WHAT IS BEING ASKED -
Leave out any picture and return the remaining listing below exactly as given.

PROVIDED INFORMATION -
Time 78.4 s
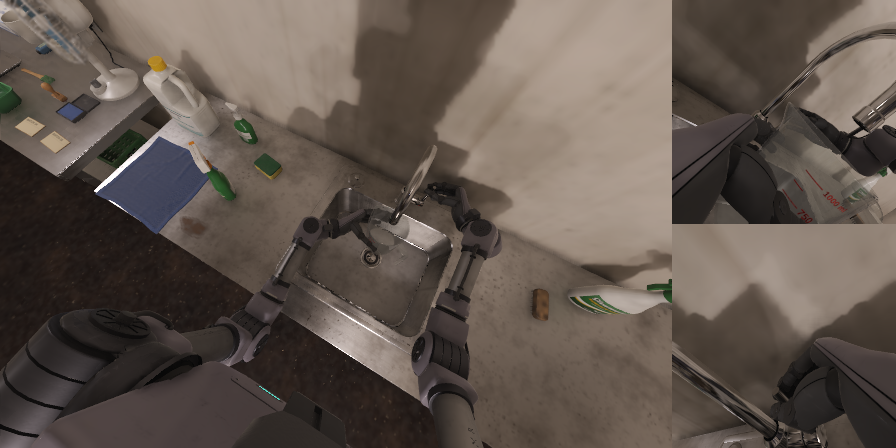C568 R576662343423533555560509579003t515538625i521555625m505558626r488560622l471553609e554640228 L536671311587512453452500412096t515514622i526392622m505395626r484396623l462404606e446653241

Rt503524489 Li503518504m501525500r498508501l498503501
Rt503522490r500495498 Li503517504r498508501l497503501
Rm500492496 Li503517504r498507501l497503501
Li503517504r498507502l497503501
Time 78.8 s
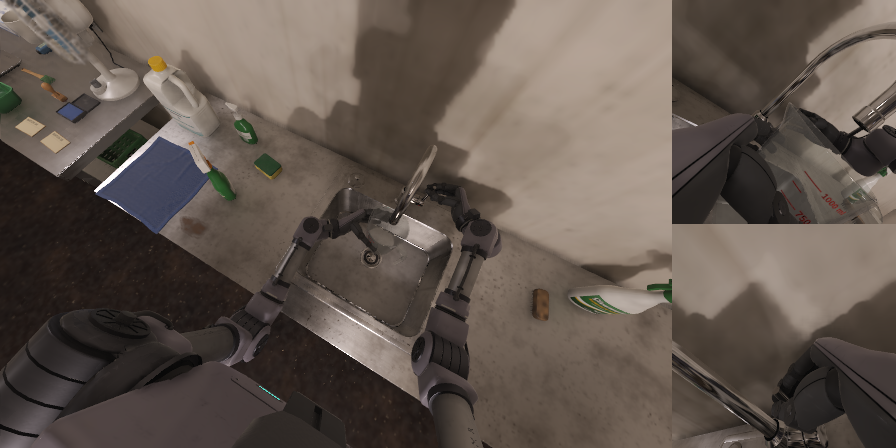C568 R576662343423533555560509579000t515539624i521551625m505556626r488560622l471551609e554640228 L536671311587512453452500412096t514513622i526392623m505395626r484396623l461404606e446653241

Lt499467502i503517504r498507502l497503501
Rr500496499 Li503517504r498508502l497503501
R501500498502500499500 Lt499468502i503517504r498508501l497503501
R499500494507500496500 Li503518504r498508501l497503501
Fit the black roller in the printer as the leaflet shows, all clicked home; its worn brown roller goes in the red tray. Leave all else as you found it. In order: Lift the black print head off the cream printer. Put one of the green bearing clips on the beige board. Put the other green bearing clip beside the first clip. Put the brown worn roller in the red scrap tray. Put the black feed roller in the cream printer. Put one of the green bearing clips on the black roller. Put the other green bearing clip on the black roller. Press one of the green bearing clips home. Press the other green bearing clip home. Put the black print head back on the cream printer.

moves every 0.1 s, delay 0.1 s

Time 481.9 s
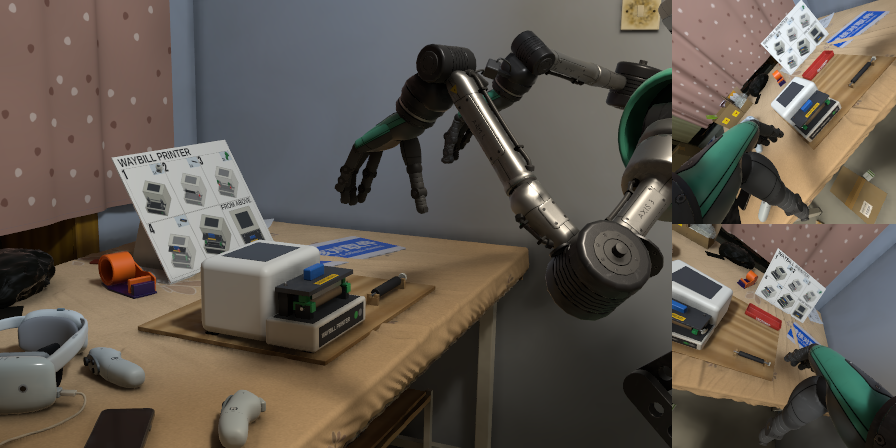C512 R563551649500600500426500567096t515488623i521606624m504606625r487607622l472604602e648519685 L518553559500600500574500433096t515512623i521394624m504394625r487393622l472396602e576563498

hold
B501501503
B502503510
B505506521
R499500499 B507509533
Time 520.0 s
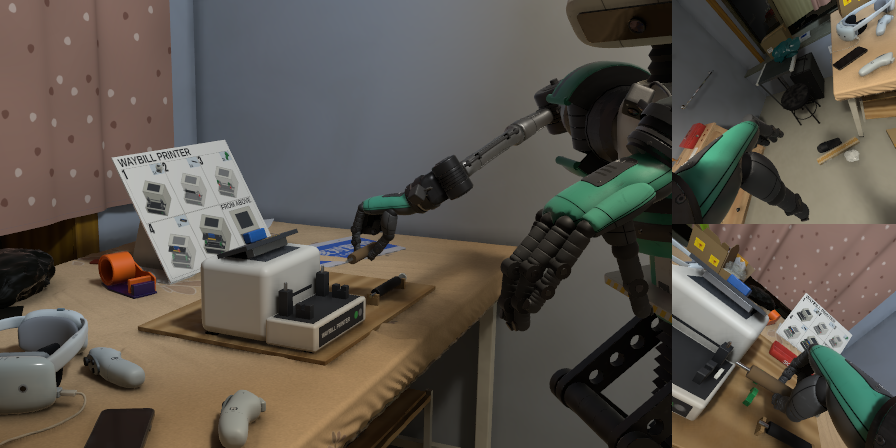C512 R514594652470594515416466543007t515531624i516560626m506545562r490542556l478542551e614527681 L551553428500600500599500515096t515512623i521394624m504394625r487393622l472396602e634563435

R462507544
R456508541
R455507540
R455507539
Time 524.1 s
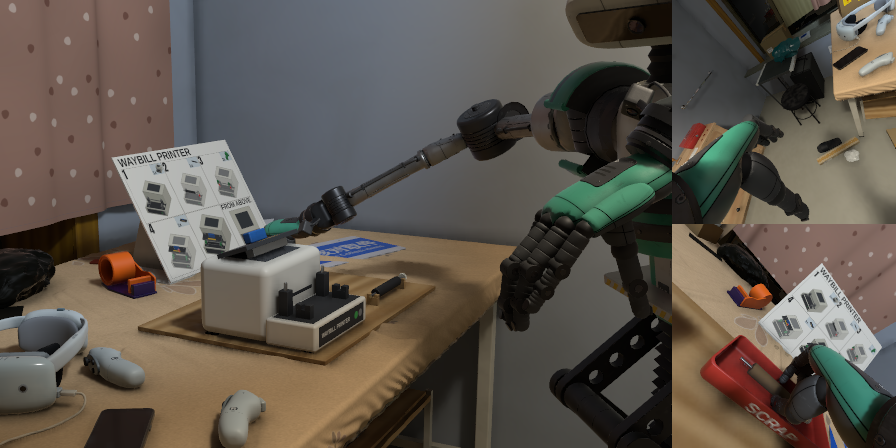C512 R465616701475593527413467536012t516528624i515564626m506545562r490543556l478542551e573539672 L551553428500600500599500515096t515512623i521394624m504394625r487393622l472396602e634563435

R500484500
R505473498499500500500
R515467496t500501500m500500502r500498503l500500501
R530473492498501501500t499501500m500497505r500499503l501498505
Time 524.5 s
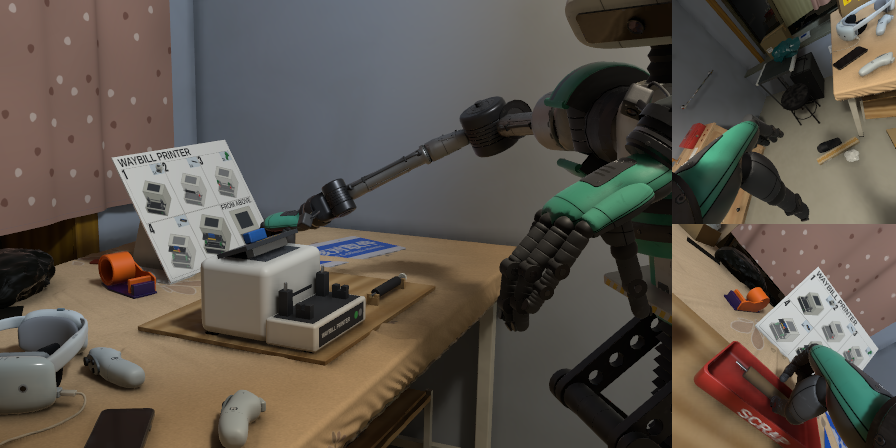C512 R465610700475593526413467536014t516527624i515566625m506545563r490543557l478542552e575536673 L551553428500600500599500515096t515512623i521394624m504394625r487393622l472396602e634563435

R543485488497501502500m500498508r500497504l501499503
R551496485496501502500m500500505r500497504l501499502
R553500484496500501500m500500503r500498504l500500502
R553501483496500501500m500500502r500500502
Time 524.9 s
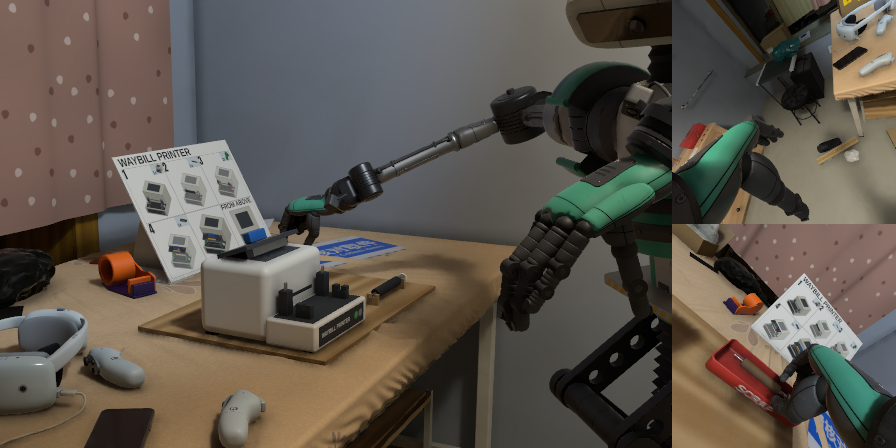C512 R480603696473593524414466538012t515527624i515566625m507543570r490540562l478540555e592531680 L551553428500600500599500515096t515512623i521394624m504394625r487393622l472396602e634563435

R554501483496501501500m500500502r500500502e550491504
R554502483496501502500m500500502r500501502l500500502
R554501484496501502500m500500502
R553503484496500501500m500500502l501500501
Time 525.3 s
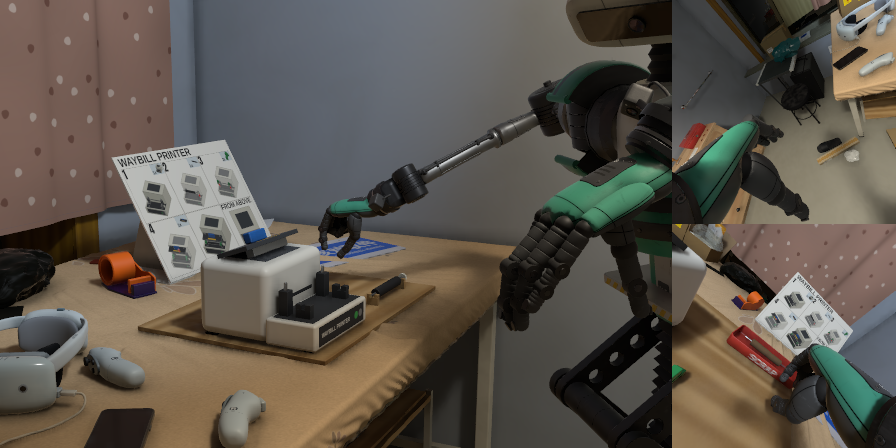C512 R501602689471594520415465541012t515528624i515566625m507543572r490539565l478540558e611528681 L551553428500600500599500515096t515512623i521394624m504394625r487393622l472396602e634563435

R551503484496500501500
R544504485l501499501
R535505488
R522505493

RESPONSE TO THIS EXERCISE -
Time 78.4 s
C568 R576662343423533555560509579003t515538625i521555625m505558626r488560622l471553609e554640228 L536671311587512453452500412096t515514622i526392622m505395626r484396623l462404606e446653241

Rt503524489 Li503518504m501525500r498508501l498503501
Rt503522490r500495498 Li503517504r498508501l497503501
Rm500492496 Li503517504r498507501l497503501
Li503517504r498507502l497503501
Time 78.8 s
C568 R576662343423533555560509579000t515539624i521551625m505556626r488560622l471551609e554640228 L536671311587512453452500412096t514513622i526392623m505395626r484396623l461404606e446653241

Lt499467502i503517504r498507502l497503501
Rr500496499 Li503517504r498508502l497503501
R501500498502500499500 Lt499468502i503517504r498508501l497503501
R499500494507500496500 Li503518504r498508501l497503501
Fit the black roller in the printer as the leaflet shows, all clicked home; its worn brown roller goes in the red tray. Leave all else as you found it. In order: Lift the black print head off the cream printer. Put one of the green bearing clips on the beige board. Put the other green bearing clip beside the first clip. Put the brown worn roller in the red scrap tray. Put the black feed roller in the cream printer. Put one of the green bearing clips on the black roller. Put the other green bearing clip on the black roller. Press one of the green bearing clips home. Press the other green bearing clip home. Put the black print head back on the cream printer.

moves every 0.1 s, delay 0.1 s

Time 481.9 s
C512 R563551649500600500426500567096t515488623i521606624m504606625r487607622l472604602e648519685 L518553559500600500574500433096t515512623i521394624m504394625r487393622l472396602e576563498

hold
B501501503
B502503510
B505506521
R499500499 B507509533
Time 520.0 s
C512 R514594652470594515416466543007t515531624i516560626m506545562r490542556l478542551e614527681 L551553428500600500599500515096t515512623i521394624m504394625r487393622l472396602e634563435

R462507544
R456508541
R455507540
R455507539
Time 524.1 s
C512 R465616701475593527413467536012t516528624i515564626m506545562r490543556l478542551e573539672 L551553428500600500599500515096t515512623i521394624m504394625r487393622l472396602e634563435

R500484500
R505473498499500500500
R515467496t500501500m500500502r500498503l500500501
R530473492498501501500t499501500m500497505r500499503l501498505
Time 524.5 s
C512 R465610700475593526413467536014t516527624i515566625m506545563r490543557l478542552e575536673 L551553428500600500599500515096t515512623i521394624m504394625r487393622l472396602e634563435

R543485488497501502500m500498508r500497504l501499503
R551496485496501502500m500500505r500497504l501499502
R553500484496500501500m500500503r500498504l500500502
R553501483496500501500m500500502r500500502
Time 524.9 s
C512 R480603696473593524414466538012t515527624i515566625m507543570r490540562l478540555e592531680 L551553428500600500599500515096t515512623i521394624m504394625r487393622l472396602e634563435

R554501483496501501500m500500502r500500502e550491504
R554502483496501502500m500500502r500501502l500500502
R554501484496501502500m500500502
R553503484496500501500m500500502l501500501
Time 525.3 s
C512 R501602689471594520415465541012t515528624i515566625m507543572r490539565l478540558e611528681 L551553428500600500599500515096t515512623i521394624m504394625r487393622l472396602e634563435

R551503484496500501500
R544504485l501499501
R535505488
R522505493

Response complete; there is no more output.